- Born: Alice Golay 14 August 1901 Rovray, Switzerland
- Died: 27 February 1998 (aged 96) Genthod, Switzerland

= Alice Rivaz =

Swiss writer (1901–1998)

Alice Rivaz (14 August 1901 – 27 February 1998) was a Swiss writer and feminist.

== Life ==
She was born Alice Golay in the small Swiss municipality of Rovray, in the Canton of Vaud, the only child of Paul Golay and Ida Ettler, both strong Calvinists. Her mother had been a deaconess before deciding to leave that life to marry, while her father was a school teacher at the time of her birth. With a growing embrace of socialism, he later gave up that career and became a writer for the leftist periodical, Le Grutléen, for which the family moved to Lausanne.
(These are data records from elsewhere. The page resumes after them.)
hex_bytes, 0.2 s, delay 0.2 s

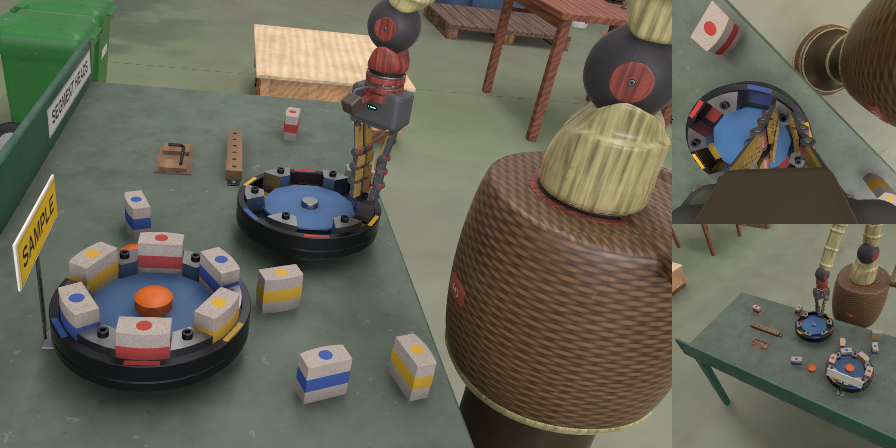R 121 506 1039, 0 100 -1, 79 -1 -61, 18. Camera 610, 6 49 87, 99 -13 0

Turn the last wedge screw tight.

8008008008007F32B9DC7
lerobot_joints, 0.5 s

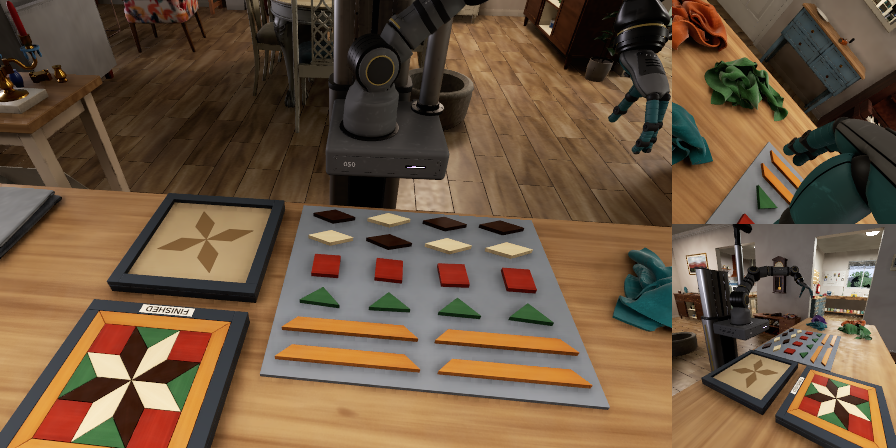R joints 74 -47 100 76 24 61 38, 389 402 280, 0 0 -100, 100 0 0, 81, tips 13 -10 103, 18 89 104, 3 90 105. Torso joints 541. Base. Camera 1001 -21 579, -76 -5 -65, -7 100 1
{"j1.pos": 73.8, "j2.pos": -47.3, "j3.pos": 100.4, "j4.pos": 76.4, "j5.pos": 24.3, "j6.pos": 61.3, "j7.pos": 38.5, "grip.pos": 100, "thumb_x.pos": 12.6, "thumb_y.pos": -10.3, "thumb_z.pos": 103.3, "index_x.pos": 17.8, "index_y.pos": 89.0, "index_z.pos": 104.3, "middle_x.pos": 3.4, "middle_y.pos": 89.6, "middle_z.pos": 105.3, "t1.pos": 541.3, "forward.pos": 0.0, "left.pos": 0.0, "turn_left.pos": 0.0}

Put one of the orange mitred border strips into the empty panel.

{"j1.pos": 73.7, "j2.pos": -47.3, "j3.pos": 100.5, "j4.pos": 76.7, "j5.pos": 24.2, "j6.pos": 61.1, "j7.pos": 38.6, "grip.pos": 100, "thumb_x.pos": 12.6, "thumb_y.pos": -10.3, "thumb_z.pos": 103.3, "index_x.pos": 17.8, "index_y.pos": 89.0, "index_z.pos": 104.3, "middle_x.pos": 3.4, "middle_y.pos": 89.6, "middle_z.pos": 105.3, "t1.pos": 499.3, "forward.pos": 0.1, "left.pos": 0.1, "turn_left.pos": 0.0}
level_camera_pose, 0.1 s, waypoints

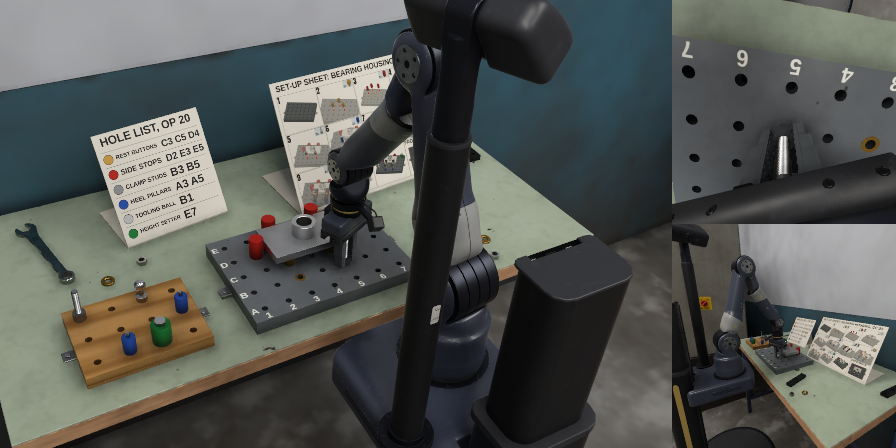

Alice Rivaz' later writings are thought to reflect the conflict the couple experienced as a result of their differing points of view, with her mother's piety butting up against her father's political convictions.

At the age of 25 Rivaz moved to Geneva, where she spent the rest of her life. She originally studied music, training to become a pianist. After several years of work with the International Labour Organization she turned to writing, and became one of the foremost French language writers of Switzerland. She died in that city at the age of 96 and was buried at the prestigious Cimetière des Rois in the Plainpalais district.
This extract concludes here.